International career
- 2007–2008: Spain U19 / 9 / (1)

= Sergio García (footballer, born 1989) =

Spanish footballer

Sergio García de la Iglesia (born 8 August 1989) is a Spanish footballer who plays as a forward.

He began his career at Valladolid, playing mostly in their reserves in the Segunda División B. He also represented Salamanca, Zamora, Real Oviedo and Cartagena in the same level, winning the league title with Oviedo in 2014–15.

==Club career==
===Valladolid===
Born in Zamora, Castile and León, García was a Real Valladolid youth graduate. He made his senior debut with the reserves in the 2006–07 season, in Segunda División B.

On 4 April 2010, García made his first-team – and La Liga – debut, coming on as a 34th-minute substitute for Marquitos in a 0–2 home loss to Villarreal CF. The campaign ended in relegation, and that would be his only competitive appearance with the main squad.

===Salamanca===
On 23 July 2010, García moved to Segunda División club UD Salamanca on a two-year deal. He made his official debut on 29 August, replacing Kike for the last minutes of a 1–1 home draw against Córdoba CF.

García scored his first professional goal in his only start of the season, opening the 2–2 home draw with CD Numancia on 4 June 2011. He totalled only 124 minutes of action, again experiencing relegation.

In his second year with the Charros, García recorded eight goals in 31 third-tier matches, including a brace on 5 February 2012 in a 3–2 victory over Sestao River Club at the Helmántico Stadium.

===Later years===
On 29 July 2012, free agent García moved to Zamora CF also from division three. He netted eight times during his tenure, including a brace on 23 March 2013 to give his team a lead at Real Oviedo before falling 3–2 at the end.

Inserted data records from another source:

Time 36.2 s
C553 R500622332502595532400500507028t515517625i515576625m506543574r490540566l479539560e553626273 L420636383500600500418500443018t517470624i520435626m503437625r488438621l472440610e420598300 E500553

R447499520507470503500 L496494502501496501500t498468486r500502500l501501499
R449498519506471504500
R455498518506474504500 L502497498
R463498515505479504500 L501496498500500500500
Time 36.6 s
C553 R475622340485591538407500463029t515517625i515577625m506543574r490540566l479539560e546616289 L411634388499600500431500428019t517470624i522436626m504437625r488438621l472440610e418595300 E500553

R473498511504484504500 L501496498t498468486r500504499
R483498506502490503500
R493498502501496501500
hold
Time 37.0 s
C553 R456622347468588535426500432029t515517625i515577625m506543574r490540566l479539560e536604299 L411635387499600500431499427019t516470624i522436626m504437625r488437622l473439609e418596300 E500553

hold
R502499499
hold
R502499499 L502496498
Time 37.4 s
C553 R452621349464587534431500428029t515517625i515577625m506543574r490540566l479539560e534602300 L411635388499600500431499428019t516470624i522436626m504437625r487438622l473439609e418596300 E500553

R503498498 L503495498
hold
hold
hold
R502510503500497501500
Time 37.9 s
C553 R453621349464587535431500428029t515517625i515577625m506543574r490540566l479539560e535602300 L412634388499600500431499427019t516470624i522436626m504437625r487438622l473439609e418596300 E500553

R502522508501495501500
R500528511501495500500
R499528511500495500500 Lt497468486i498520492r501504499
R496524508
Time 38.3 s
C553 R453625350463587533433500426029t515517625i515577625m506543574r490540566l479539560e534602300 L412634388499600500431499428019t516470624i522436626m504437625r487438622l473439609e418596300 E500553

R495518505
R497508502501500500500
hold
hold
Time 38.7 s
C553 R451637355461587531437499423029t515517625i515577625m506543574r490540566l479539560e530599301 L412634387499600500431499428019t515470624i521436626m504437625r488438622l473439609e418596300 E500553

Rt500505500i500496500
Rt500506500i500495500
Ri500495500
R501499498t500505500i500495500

García joined Oviedo on 24 June 2013. He scored six goals in his first season, including twice in the 4–1 win at UD Logroñés with only 30 minutes on the field. In his second, his six successful strikes from 35 appearances helped the Asturians to secure promotion back to the second tier after thirteen years; highlights included another double in a 4–0 home rout of SD Amorebieta in the first round of the Copa del Rey, on 3 September 2014.

García returned to the third division on 27 July 2015, signing a two-year contract at FC Cartagena.